Because exercise therapy is not currently covered by insurance companies, the Northrups started the center as a nonprofit, which allowed the services to be partially subsidized for clients. Pushing Boundaries is the only center in the Pacific Northwest that has a wide range of specialty equipment available under one roof--from robotic gait training devices to machines that utilize electric stimulation to produce muscle contractions that create movement. Recently it received federal funding to buy more than half a million dollars in equipment. These purchases would not have been possible without this support.
While Allan passed away in 2011, Sharon continues to serve on the board and frequently makes snack drops for the clients and staff. She says she continues to be inspired by the people she meets every time she comes into Pushing Boundaries. And while the accident was a few decades ago, she vividly remembers the difficulty of supporting a spouse going through a traumatic injury. “From a caregiver standpoint, it was helpful for me to be with other caregivers and it allowed me the opportunity to learn from some of the experiences they were having that we weren’t alone,” she says.

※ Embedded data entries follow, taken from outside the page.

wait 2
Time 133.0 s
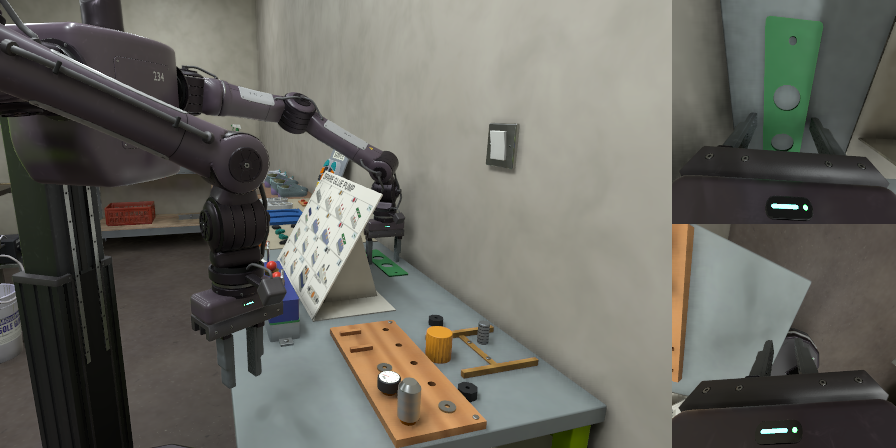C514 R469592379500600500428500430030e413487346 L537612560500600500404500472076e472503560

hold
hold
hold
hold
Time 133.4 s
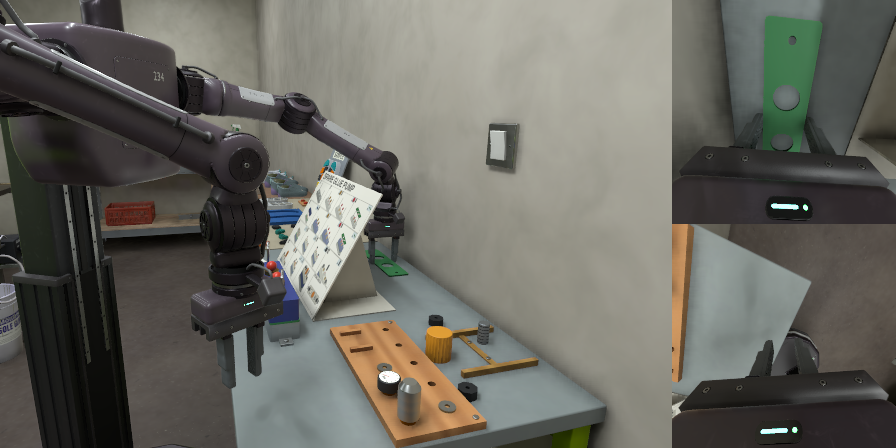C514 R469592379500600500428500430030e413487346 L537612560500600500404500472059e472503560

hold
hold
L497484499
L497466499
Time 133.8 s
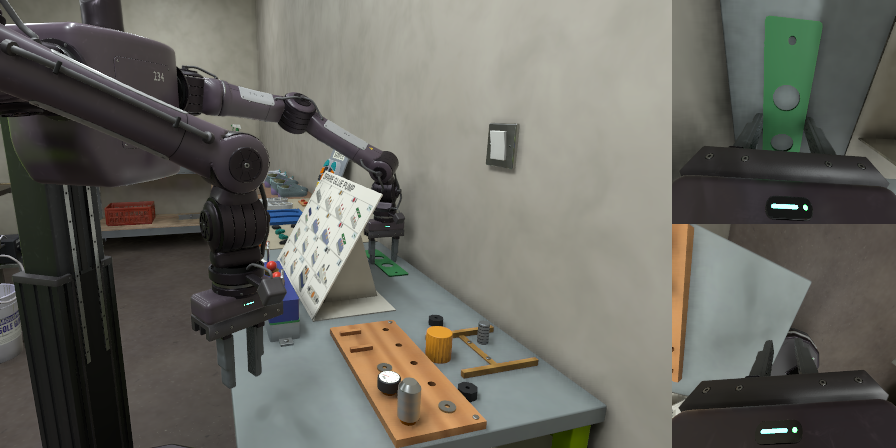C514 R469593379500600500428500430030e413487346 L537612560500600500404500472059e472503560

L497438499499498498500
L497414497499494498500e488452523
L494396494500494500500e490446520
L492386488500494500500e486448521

She says coming into the center allows her to see those ties that are so important to her family.
“You can just see it in people’s faces that this place understands what they need,” she says. “It’s a place where anyone can come and they absolutely understand what you are going through. There’s a camaraderie that happens. I believe in the relationship that happens between the clients and the staff. You are still the same person inside since the accident. We respect that person. When you watch the trainers work there’s a push, and yet they joke and laugh through it. There is such deep respect. It’s amazing to watch that happen.”

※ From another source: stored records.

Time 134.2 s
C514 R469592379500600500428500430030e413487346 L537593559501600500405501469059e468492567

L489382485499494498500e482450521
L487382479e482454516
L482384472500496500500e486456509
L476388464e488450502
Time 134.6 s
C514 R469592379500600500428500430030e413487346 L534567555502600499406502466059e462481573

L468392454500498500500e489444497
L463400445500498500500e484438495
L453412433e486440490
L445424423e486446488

Bellevue resident Joe Rohrbach has a spinal cord injury and has been coming into the facility since 2007. “Joe is an amazing artist and to see him be able to continue to do what he loves with his wood carving is so inspiring,” says Sharon. Wood carving involves physical activities such as bending, twisting, and holding a drill, all things that Joe credits he can do because of Pushing Boundaries. He says the “toys” (Pushing Boundaries’ state-of-the-art equipment) and frequent chocolate breaks help too.
For Joe and every client here, an Exercise Therapist works on a one-on-one basis to make sure they are meeting their goals, while also working adjacently with other healthcare practitioners that the client may be seeing to ensure goals are being met. But everyone’s goals are different. For some, it is to take a few steps unassisted. For others, it is to be able to hold their child or help a spouse wash the dishes after dinner.

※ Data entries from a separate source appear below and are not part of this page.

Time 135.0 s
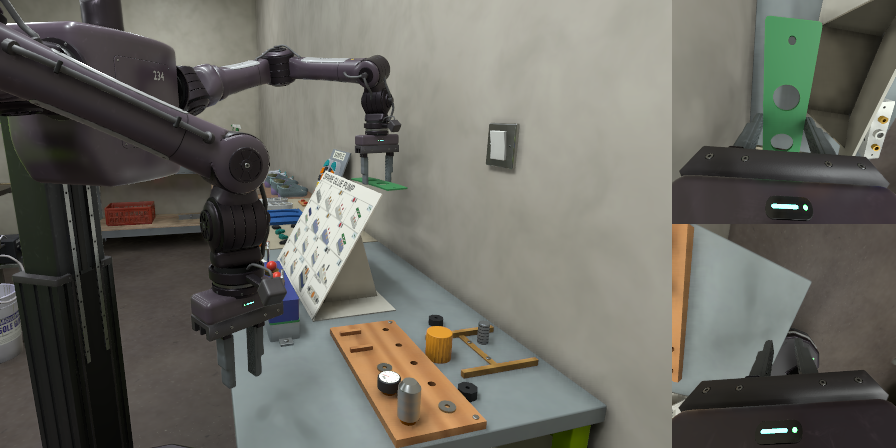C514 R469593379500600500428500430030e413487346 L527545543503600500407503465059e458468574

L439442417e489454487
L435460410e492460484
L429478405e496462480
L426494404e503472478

Sharon reflects on her journey and the journey of everyone who walks through the center's doors. “It’s an all-encompassing healing process,” Sharon says. “But it’s not just me. Allan and I just started it. It couldn’t have gotten to where it is without the amazing staff and people that have poured their time and love into it. Pushing Boundaries wouldn’t be here without people that have that belief and caring. It takes a village and we’ve got a pretty amazing one.”